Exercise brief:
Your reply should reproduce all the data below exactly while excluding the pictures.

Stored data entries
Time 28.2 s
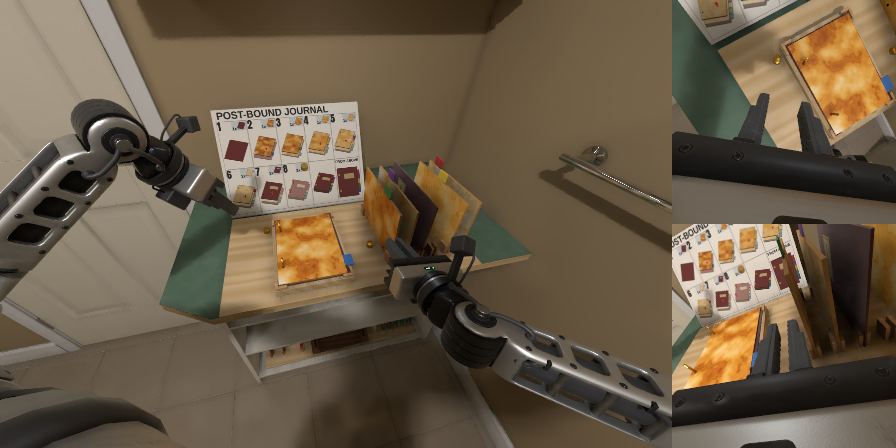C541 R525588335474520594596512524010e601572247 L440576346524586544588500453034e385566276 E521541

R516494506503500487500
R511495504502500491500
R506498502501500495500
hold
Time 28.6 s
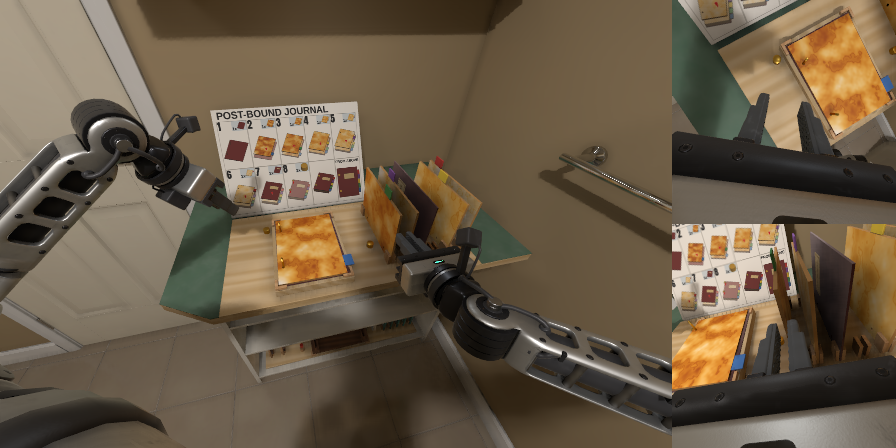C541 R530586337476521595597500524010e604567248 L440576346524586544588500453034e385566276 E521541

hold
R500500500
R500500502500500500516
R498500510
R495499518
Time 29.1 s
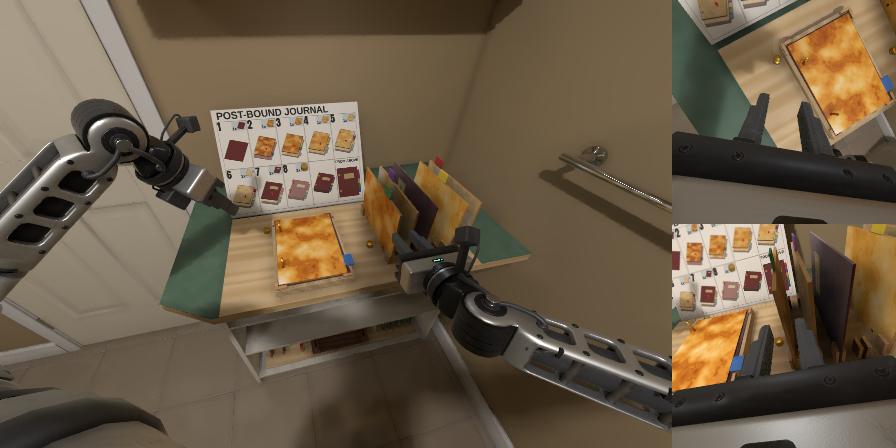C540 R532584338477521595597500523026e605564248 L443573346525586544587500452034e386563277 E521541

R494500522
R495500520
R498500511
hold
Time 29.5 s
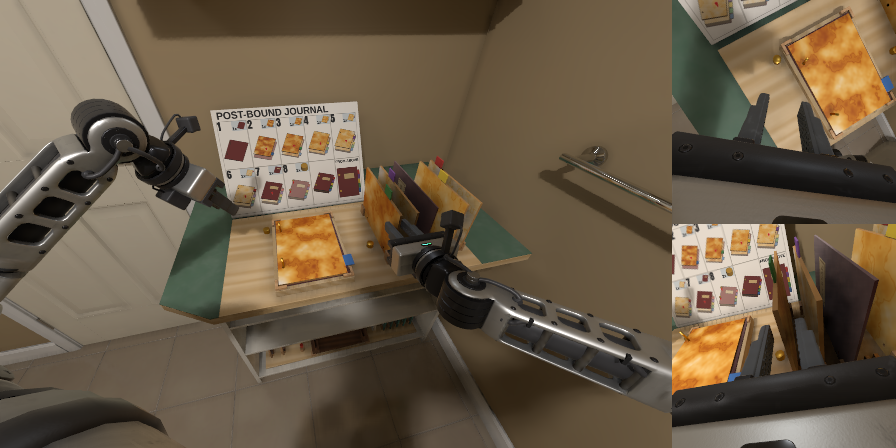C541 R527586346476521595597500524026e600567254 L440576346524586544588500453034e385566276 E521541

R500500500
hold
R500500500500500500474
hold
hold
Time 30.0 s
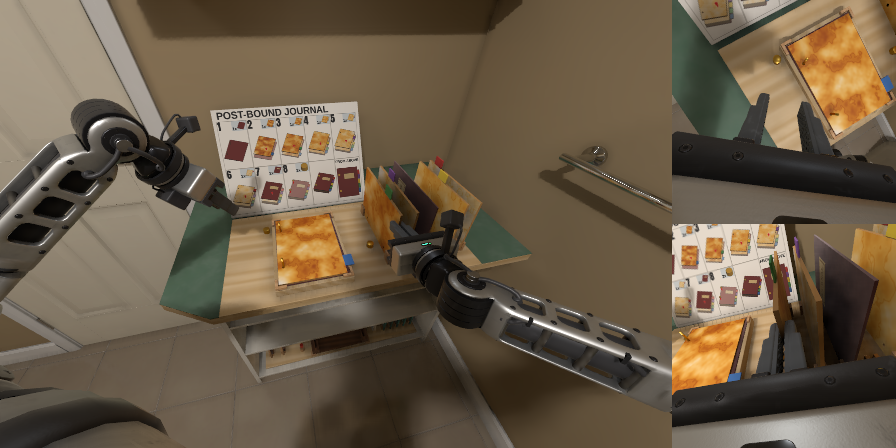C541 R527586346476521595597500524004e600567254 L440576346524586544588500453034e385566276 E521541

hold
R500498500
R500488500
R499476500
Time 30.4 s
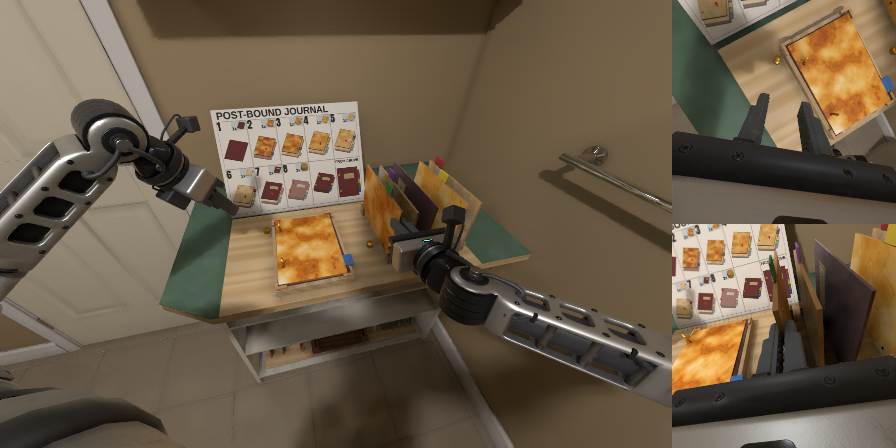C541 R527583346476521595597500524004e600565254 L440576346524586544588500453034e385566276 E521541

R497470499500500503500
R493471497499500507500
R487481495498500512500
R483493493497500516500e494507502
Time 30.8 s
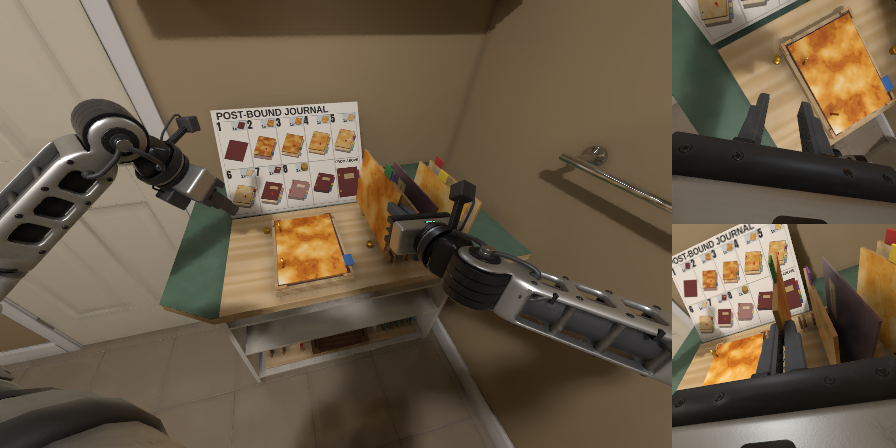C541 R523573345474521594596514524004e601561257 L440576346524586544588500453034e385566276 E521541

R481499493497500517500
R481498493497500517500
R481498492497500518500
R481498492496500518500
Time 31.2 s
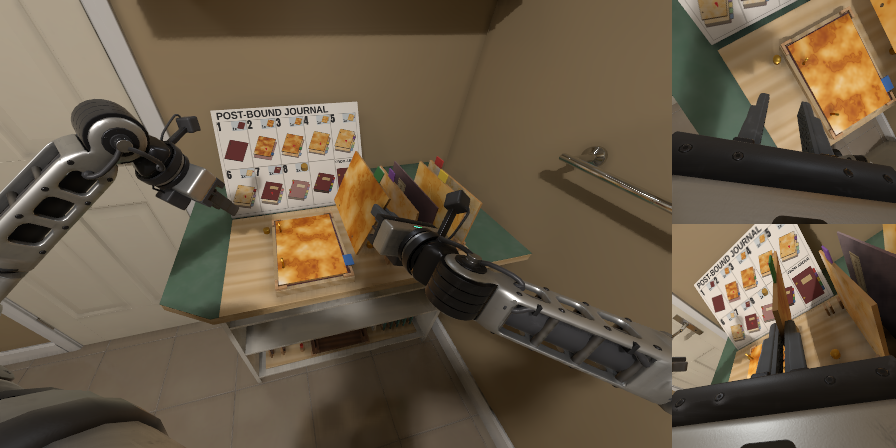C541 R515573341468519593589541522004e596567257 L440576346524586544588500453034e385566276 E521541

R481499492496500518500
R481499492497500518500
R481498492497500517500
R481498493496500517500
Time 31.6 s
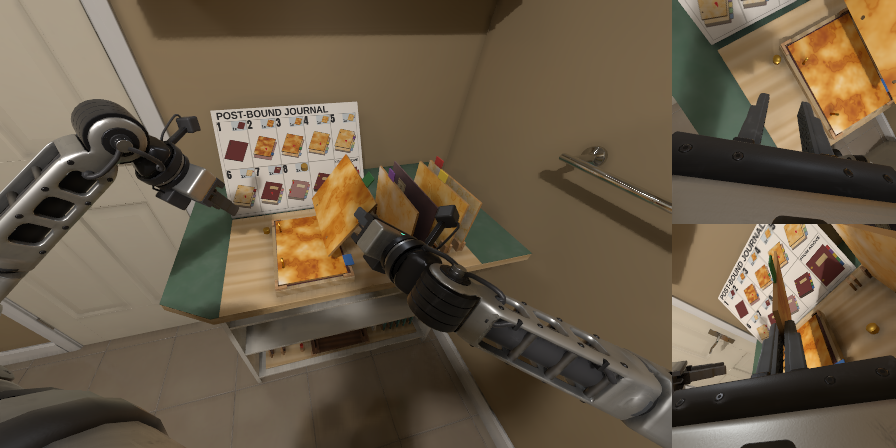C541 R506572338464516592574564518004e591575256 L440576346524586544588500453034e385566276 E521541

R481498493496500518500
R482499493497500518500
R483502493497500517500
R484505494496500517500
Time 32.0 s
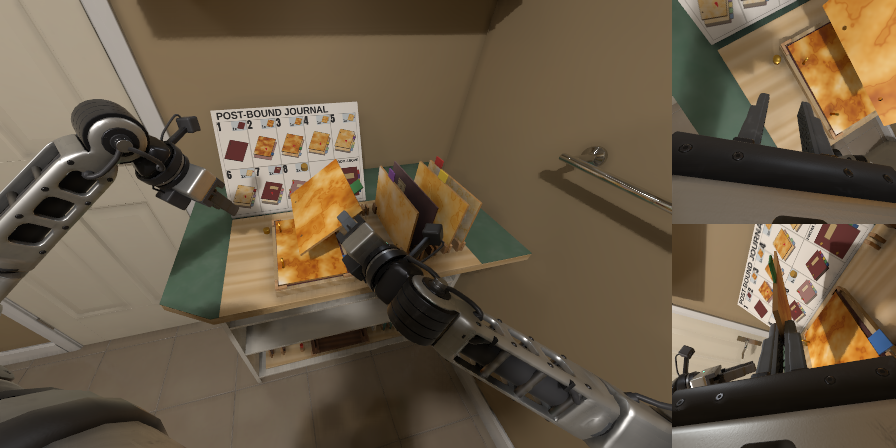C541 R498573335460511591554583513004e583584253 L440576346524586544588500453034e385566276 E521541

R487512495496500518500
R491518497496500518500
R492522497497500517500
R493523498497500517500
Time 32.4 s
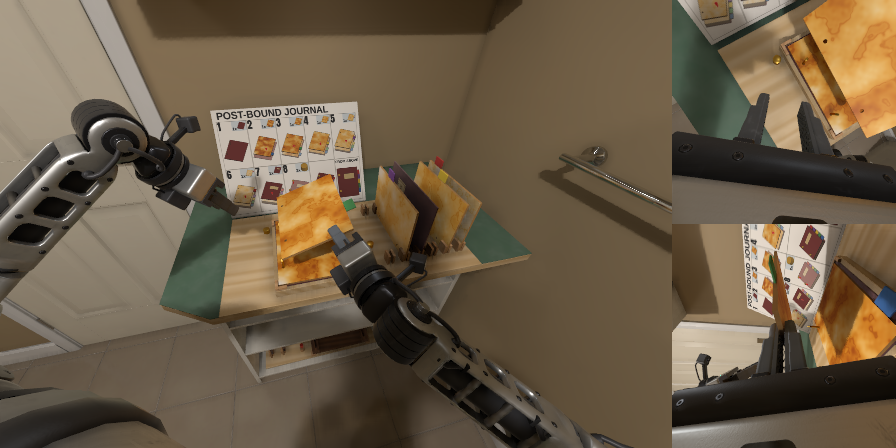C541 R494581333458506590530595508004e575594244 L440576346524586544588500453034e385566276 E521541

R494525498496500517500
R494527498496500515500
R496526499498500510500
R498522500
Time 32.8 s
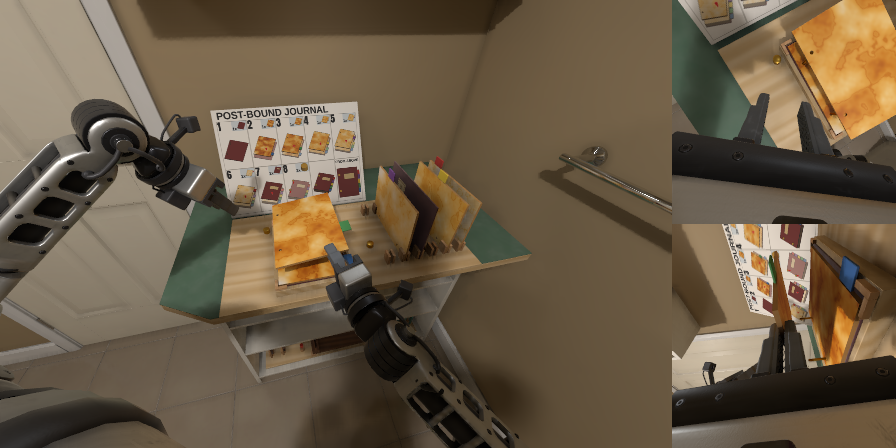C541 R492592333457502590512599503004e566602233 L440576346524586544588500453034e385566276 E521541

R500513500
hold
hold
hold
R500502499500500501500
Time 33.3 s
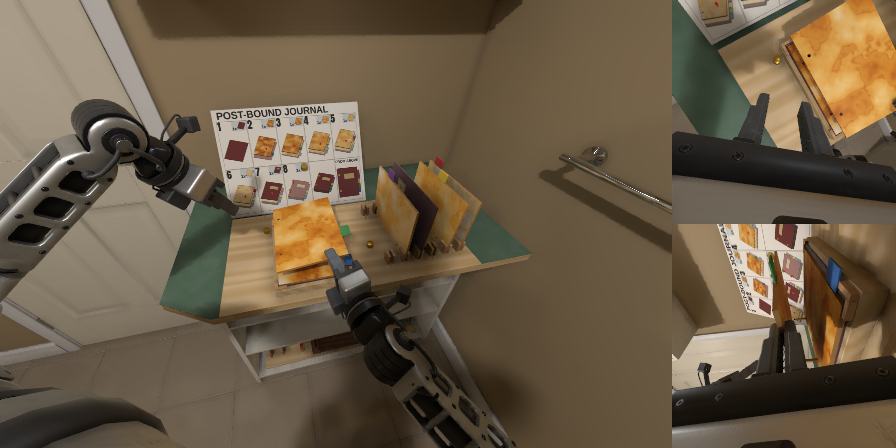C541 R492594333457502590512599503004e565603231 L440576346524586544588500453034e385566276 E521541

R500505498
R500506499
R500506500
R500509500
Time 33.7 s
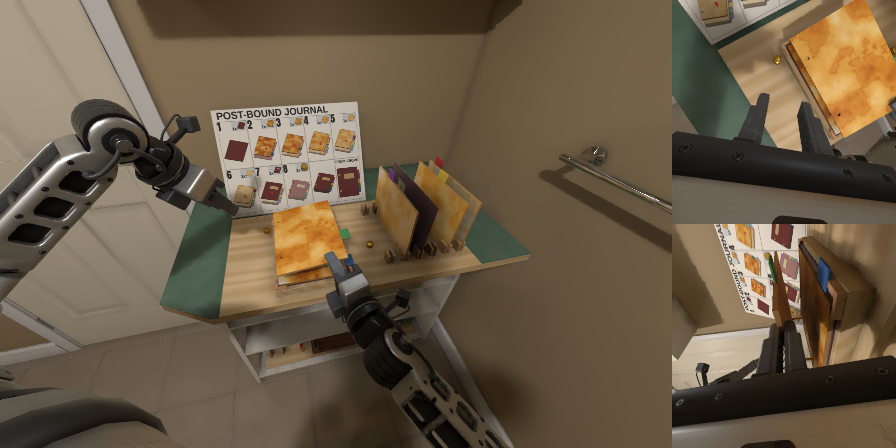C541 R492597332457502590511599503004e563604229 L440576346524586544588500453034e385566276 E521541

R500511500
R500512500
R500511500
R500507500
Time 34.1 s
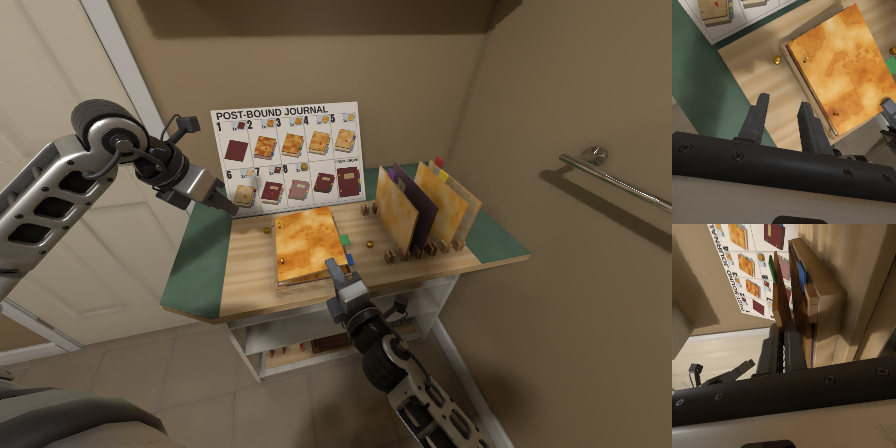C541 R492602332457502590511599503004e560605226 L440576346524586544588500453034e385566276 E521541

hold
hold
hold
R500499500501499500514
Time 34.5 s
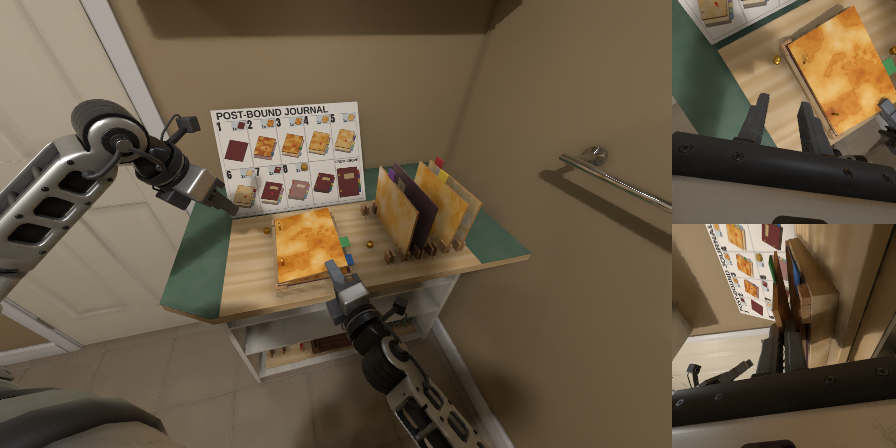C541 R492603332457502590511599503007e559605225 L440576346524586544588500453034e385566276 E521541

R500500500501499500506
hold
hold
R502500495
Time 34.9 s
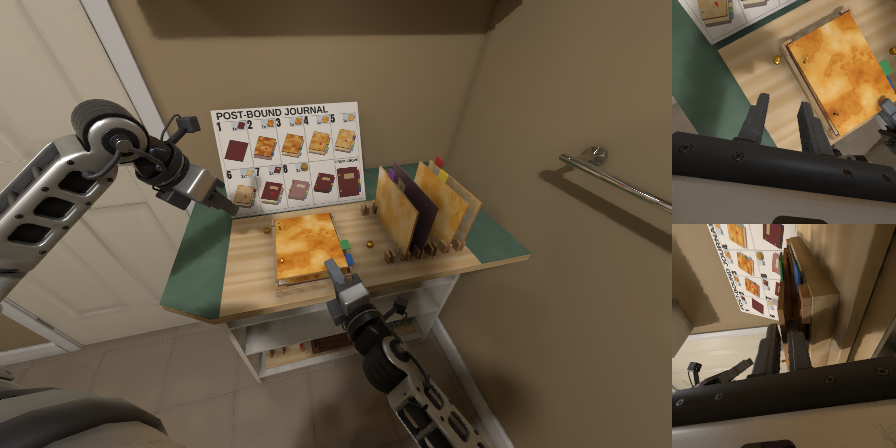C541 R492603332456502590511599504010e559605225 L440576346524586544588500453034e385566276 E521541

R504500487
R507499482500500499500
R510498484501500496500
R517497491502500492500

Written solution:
Time 28.2 s
C541 R525588335474520594596512524010e601572247 L440576346524586544588500453034e385566276 E521541

R516494506503500487500
R511495504502500491500
R506498502501500495500
hold
Time 28.6 s
C541 R530586337476521595597500524010e604567248 L440576346524586544588500453034e385566276 E521541

hold
R500500500
R500500502500500500516
R498500510
R495499518
Time 29.1 s
C540 R532584338477521595597500523026e605564248 L443573346525586544587500452034e386563277 E521541

R494500522
R495500520
R498500511
hold
Time 29.5 s
C541 R527586346476521595597500524026e600567254 L440576346524586544588500453034e385566276 E521541

R500500500
hold
R500500500500500500474
hold
hold
Time 30.0 s
C541 R527586346476521595597500524004e600567254 L440576346524586544588500453034e385566276 E521541

hold
R500498500
R500488500
R499476500
Time 30.4 s
C541 R527583346476521595597500524004e600565254 L440576346524586544588500453034e385566276 E521541

R497470499500500503500
R493471497499500507500
R487481495498500512500
R483493493497500516500e494507502
Time 30.8 s
C541 R523573345474521594596514524004e601561257 L440576346524586544588500453034e385566276 E521541

R481499493497500517500
R481498493497500517500
R481498492497500518500
R481498492496500518500
Time 31.2 s
C541 R515573341468519593589541522004e596567257 L440576346524586544588500453034e385566276 E521541

R481499492496500518500
R481499492497500518500
R481498492497500517500
R481498493496500517500
Time 31.6 s
C541 R506572338464516592574564518004e591575256 L440576346524586544588500453034e385566276 E521541

R481498493496500518500
R482499493497500518500
R483502493497500517500
R484505494496500517500
Time 32.0 s
C541 R498573335460511591554583513004e583584253 L440576346524586544588500453034e385566276 E521541

R487512495496500518500
R491518497496500518500
R492522497497500517500
R493523498497500517500
Time 32.4 s
C541 R494581333458506590530595508004e575594244 L440576346524586544588500453034e385566276 E521541

R494525498496500517500
R494527498496500515500
R496526499498500510500
R498522500
Time 32.8 s
C541 R492592333457502590512599503004e566602233 L440576346524586544588500453034e385566276 E521541

R500513500
hold
hold
hold
R500502499500500501500
Time 33.3 s
C541 R492594333457502590512599503004e565603231 L440576346524586544588500453034e385566276 E521541

R500505498
R500506499
R500506500
R500509500
Time 33.7 s
C541 R492597332457502590511599503004e563604229 L440576346524586544588500453034e385566276 E521541

R500511500
R500512500
R500511500
R500507500
Time 34.1 s
C541 R492602332457502590511599503004e560605226 L440576346524586544588500453034e385566276 E521541

hold
hold
hold
R500499500501499500514
Time 34.5 s
C541 R492603332457502590511599503007e559605225 L440576346524586544588500453034e385566276 E521541

R500500500501499500506
hold
hold
R502500495
Time 34.9 s
C541 R492603332456502590511599504010e559605225 L440576346524586544588500453034e385566276 E521541

R504500487
R507499482500500499500
R510498484501500496500
R517497491502500492500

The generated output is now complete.